One minute O’Callahan was sitting at the table staring distastefully at his cold French toast and the very next there were two sudden shocking explosions and he was sprawling under the table with the others, his rimless spectacles hanging from one ear, his hands shielding his eyes and face from the flying glass of broken light fixtures. Then Chaplain O’Callahan had a thirty-second lull to voice a brief prayer before the first great holocaust rocked the ship.

A twin-engined Japanese plane, called a Judy in naval parlance, had zoomed down from a cloud over the bow of the Franklin at seventy-five feet and dropped two bombs in quick succession. One bomb exploded in the hangar near the gasoline pumps. The other landed squarely in the middle of thirty Helldivers, gassed and loaded with bombs, on the flight deck.

Thousands of gallons of high-test airplane gasoline exploded, shooting a wall of fire the entire length of the hangar deck and leaving in its wake eight hundred charred corpses.

From then on for the next several hours, Chaplain O’Callahan was afforded a vivid dramatization of what hell was like. He groped his way through the smoke-filled corridors to the open deck and ministered to the wounded and dying amid the violently exploding bombs, shells and rockets. He knelt calmly with the wounded as burning fragments and debris rained down on the deck. Then he organized and led fire-fighting crews into the fiery bowels of the ship, and helped in the jettisoning of live hot bombs which rolled helter-skelter on the decks.

As he led a hose crew splashing water on the flames near a group of wounded, a fountain of clear liquid began spouting from a vent on the deck. “Padre!” the captain shouted from the bridge. “For God’s sake, find out if that’s gasoline! If it is, get the wounded away from there fast!”

For a second O’Callahan stared blankly at the voice from the bridge. If it did happen to be gas, where in the name of all the saints was he supposed to move the wounded to? But orders were orders.

Toiling up the slanted deck to the bubbling geyser, he thought numbly, I’ll taste it to see if the stuff’s gasoline. If it catches fire, I’ll look like a human volcano. Cupping his hands he brought some of the foamy spew to his lips. He made a face and spat. Salt water. It was just a burst water main.

Turning to the bridge the chaplain held his thumbs up, nearly doing a pratfall on the slanting deck. Waving a relieved acknowledgment, the captain growled to his navigator, “I’m going to put that Irishman in for a medal if he lives through this.”

The Irishman lived through the carnage and the medal he got was the Medal of Honor.

Raised in a home filled with books on Western civilization, P.G. Mantel became a lover of history at an early age. An amateur writer of verse, he makes himself useful as an editor for Men of the West.

3 Comments

  1. Interesting story. But, Father O’Callahan is not the only Navy Chaplain to be awarded the Medal of Honor.
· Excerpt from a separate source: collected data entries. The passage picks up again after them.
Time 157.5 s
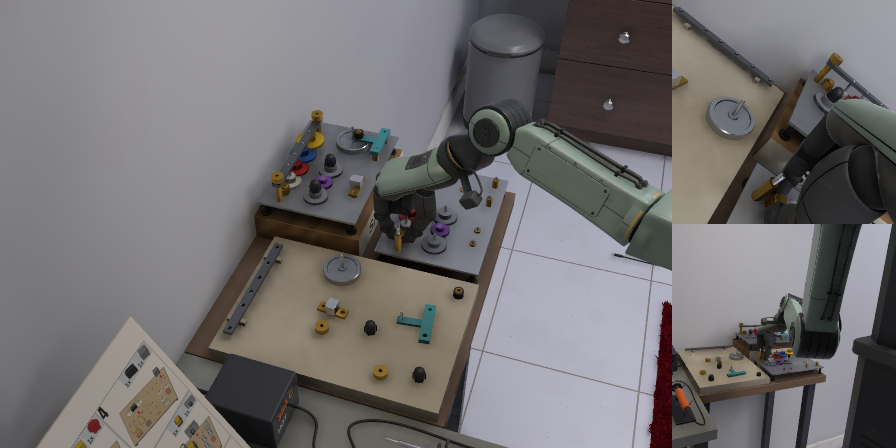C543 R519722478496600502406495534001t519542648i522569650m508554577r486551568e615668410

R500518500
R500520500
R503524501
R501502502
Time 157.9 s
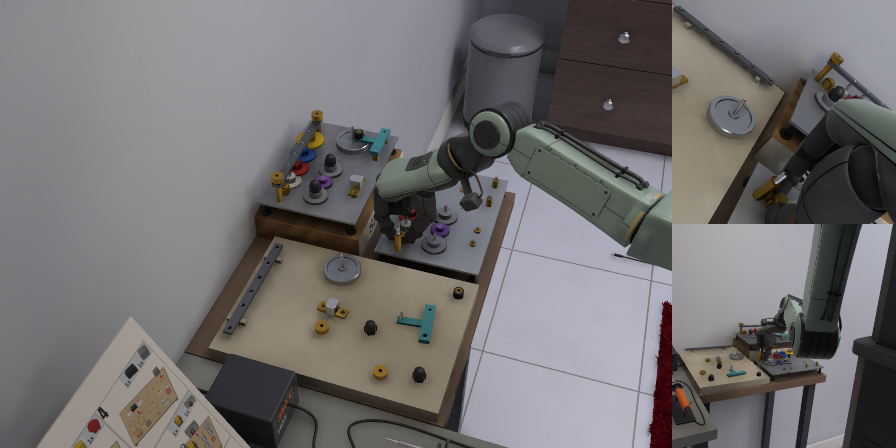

Lt. Father Vincent Capodanno, the “Grunt Padre”, was awarded the Medal of Honor (posthumously) for his actions in Viet Nam with the 5th Marines.

    • Thanks for the update, Jim! The above account of Father O’Callahan’s deeds on the Franklin was published in 1963, five years before Father Capodanno was posthumously awarded for his heroic self-sacrifice at Thăng Bình. We always appreciate new information and corrections from our readers.